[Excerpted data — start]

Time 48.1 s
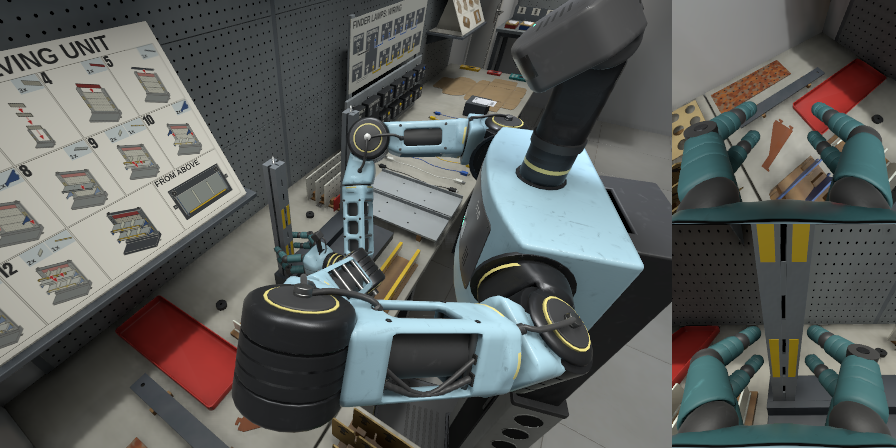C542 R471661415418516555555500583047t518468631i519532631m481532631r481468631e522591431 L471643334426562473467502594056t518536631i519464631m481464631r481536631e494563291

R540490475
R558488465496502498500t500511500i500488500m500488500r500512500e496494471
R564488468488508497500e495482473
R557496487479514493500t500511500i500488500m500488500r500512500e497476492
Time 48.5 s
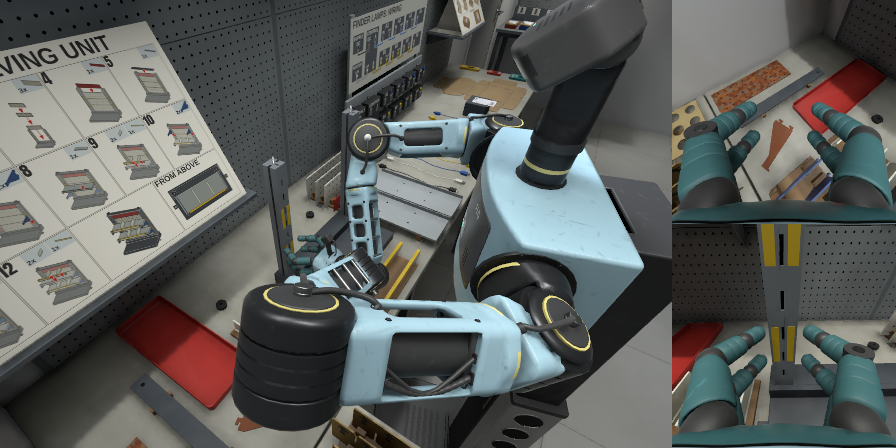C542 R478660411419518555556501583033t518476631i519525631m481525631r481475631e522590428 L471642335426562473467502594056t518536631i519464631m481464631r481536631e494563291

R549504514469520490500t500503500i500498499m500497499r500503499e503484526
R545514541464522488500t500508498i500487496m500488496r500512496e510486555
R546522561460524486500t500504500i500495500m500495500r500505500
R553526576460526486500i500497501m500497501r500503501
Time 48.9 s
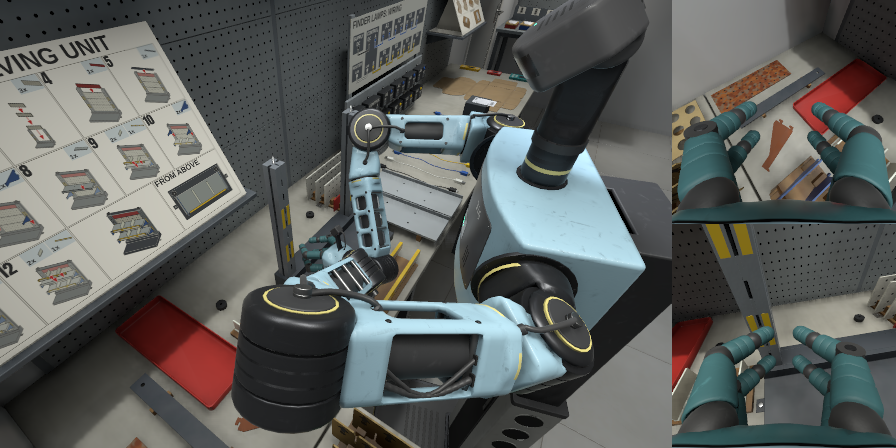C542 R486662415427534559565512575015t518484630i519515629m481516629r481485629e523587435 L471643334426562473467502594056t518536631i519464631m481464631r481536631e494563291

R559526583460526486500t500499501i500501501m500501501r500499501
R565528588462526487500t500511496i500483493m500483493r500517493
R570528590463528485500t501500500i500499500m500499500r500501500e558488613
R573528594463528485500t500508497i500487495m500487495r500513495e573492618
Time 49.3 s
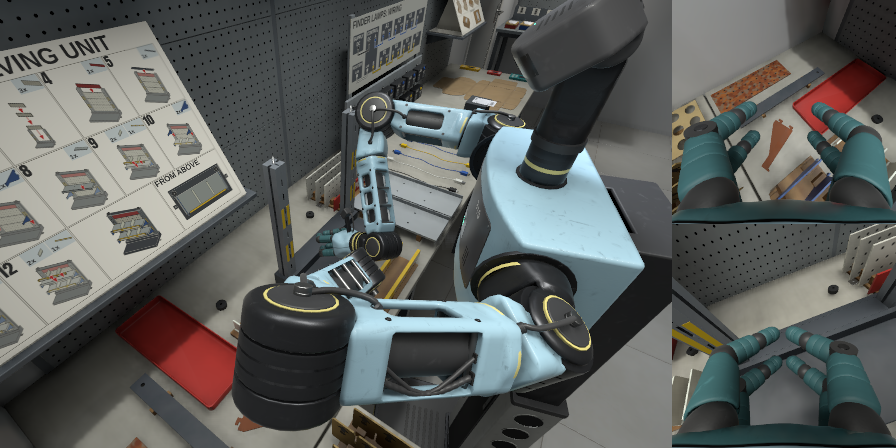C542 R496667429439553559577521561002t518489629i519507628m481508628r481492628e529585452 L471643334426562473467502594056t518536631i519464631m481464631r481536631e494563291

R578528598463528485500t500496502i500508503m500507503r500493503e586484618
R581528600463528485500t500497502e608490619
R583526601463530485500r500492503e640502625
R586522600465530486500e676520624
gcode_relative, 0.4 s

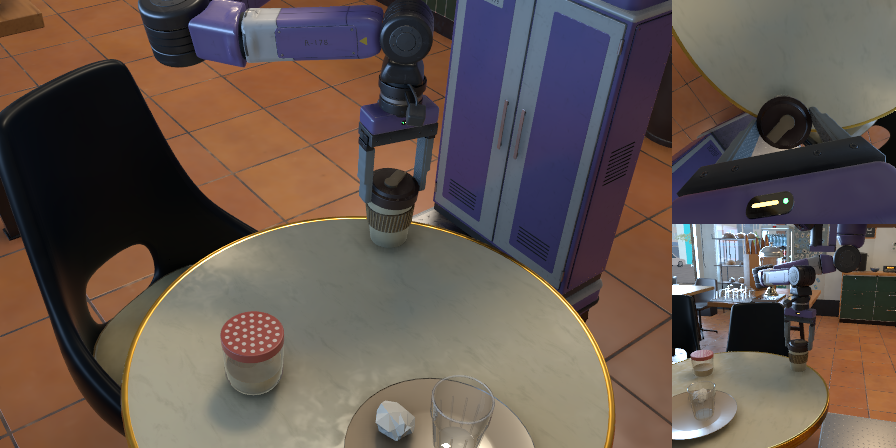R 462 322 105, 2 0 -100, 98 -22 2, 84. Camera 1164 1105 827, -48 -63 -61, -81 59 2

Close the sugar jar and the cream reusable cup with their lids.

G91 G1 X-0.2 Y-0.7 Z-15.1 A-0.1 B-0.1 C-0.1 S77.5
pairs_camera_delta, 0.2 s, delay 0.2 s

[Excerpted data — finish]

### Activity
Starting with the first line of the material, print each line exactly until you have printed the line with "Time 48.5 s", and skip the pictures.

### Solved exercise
Time 48.1 s
C542 R471661415418516555555500583047t518468631i519532631m481532631r481468631e522591431 L471643334426562473467502594056t518536631i519464631m481464631r481536631e494563291

R540490475
R558488465496502498500t500511500i500488500m500488500r500512500e496494471
R564488468488508497500e495482473
R557496487479514493500t500511500i500488500m500488500r500512500e497476492
Time 48.5 s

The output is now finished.